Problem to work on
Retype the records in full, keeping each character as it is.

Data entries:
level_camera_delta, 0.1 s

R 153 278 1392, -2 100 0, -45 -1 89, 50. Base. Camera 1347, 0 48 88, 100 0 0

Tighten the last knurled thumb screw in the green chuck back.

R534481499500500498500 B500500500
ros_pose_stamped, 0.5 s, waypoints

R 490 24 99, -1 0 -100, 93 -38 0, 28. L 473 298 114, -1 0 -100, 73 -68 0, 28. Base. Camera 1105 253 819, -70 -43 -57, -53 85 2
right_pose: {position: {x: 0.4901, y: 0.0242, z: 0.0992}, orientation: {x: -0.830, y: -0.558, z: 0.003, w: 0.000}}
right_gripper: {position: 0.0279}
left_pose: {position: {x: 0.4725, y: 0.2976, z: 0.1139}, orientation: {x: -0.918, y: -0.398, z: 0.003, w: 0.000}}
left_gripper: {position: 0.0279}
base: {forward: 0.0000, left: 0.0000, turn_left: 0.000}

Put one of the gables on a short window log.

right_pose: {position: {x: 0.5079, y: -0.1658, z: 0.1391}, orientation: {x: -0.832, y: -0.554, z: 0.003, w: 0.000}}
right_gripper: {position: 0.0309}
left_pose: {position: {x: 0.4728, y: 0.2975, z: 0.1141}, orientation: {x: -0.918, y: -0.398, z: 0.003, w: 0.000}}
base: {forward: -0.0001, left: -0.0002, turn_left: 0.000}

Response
level_camera_delta, 0.1 s

R 153 278 1392, -2 100 0, -45 -1 89, 50. Base. Camera 1347, 0 48 88, 100 0 0

Tighten the last knurled thumb screw in the green chuck back.

R534481499500500498500 B500500500
ros_pose_stamped, 0.5 s, waypoints

R 490 24 99, -1 0 -100, 93 -38 0, 28. L 473 298 114, -1 0 -100, 73 -68 0, 28. Base. Camera 1105 253 819, -70 -43 -57, -53 85 2
right_pose: {position: {x: 0.4901, y: 0.0242, z: 0.0992}, orientation: {x: -0.830, y: -0.558, z: 0.003, w: 0.000}}
right_gripper: {position: 0.0279}
left_pose: {position: {x: 0.4725, y: 0.2976, z: 0.1139}, orientation: {x: -0.918, y: -0.398, z: 0.003, w: 0.000}}
left_gripper: {position: 0.0279}
base: {forward: 0.0000, left: 0.0000, turn_left: 0.000}

Put one of the gables on a short window log.

right_pose: {position: {x: 0.5079, y: -0.1658, z: 0.1391}, orientation: {x: -0.832, y: -0.554, z: 0.003, w: 0.000}}
right_gripper: {position: 0.0309}
left_pose: {position: {x: 0.4728, y: 0.2975, z: 0.1141}, orientation: {x: -0.918, y: -0.398, z: 0.003, w: 0.000}}
base: {forward: -0.0001, left: -0.0002, turn_left: 0.000}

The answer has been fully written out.